The bad boys are the manufacturers and networks, both of whom add a layer of alteration to the pristine Android supplied by Google and customize it, maybe introduce bugs and security issues, and then perhaps don't even release any update.
It is thus surprising that Android is so good. Despite the above shortcomings it is rapidly becoming the Number One mobile OS in all countries, even the USA. One consequence of having so many OEMs and versions is that any exploit that works on one phone will have little chance of working on many others, as is made clear in this book.
If you always wondered what an unlocked bootloader was, what happens when you root a phone, or why you do it one way for one phone and another way for another, and what first rate security layers are already in your phone then this is for you. It isn't light reading, but then, did you expect it to be?
Neither is a beginners guide to making your Android Apps secure.
This is an in-depth look at ow security works (and has failed in the past) on the Android OS platform.
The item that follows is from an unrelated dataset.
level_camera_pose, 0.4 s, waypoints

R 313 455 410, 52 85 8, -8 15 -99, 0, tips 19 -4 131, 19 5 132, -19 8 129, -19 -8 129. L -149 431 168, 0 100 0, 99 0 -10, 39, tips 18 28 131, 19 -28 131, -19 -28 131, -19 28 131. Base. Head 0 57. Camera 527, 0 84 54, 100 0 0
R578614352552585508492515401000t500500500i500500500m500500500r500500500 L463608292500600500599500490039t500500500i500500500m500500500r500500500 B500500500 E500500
I'm not a security professional, nor am I a professional programmer - though I do dabble in a bit of coding for web, PC, Linux and Android - but being a geek at heart I find dipping in and out of this fascinating.
For a professional this book certainly seems to have a lot of information that you should be aware of. If you are aware of it already, great. If not then you need this book. It's one of those 'if you don't know what you don't know' situations... you need this book to make sure you've at least thought of what others have though of before.
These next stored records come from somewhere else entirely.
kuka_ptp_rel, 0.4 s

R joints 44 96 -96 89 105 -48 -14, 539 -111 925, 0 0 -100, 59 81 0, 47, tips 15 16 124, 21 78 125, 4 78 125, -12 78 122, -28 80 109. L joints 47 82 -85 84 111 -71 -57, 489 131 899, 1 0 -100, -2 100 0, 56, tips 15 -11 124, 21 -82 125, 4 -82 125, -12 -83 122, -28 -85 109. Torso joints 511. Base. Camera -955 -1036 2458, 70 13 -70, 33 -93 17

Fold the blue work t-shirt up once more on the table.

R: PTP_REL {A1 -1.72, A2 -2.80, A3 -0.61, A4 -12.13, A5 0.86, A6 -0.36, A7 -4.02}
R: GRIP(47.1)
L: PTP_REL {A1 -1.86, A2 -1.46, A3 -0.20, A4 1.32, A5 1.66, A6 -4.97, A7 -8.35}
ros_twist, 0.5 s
You're never going to be completely ahead of the hacking curve, but this book tells you how the OS has been hacked in the past with general methods and specific details. The examples, though, are backed up with a wealth of general information about how the OS works which should give you the best chance of plugging some holes before they are exploited.
To the novice it may be surprising just how similar some of these previous attack methods have been. To the expert it should be a lesson in how not to get bitten twice.
The author is obviously experienced in the subject matter, for there is lot of content and with a great amount of detail. There are snippets of code included, which helps turn abstract concepts and discussion into a physical example to aid learning, which is something I found very useful. Some of the code structures and algorithms included are not necessarily in the most optimised way, but they are written clearly so they are easy to understand for people with any level of skill and the intention behind them is clear to see.
This book starts from the basics and beginnings of Android and covers pretty much everything, from internal architecture to less technical matters, such as market share too. If you want a thorough guide you can really take something from, then I would recommend this.
I haven't finished the book yet - it's over 500 pages, but after the first few chapters I feel much better informed about Android's history; its security and structure, and the operation of key concepts such as rooting. The book is well written, and covers technical detail with clarity whilst retaining a comprehensive coverage and technical depth.
This book is going to be very useful to mobile device systems administrators, Android developers, and anyone concerned with mobile device security. Students on forensic computing or cyber security courses are likely to find this book especially useful.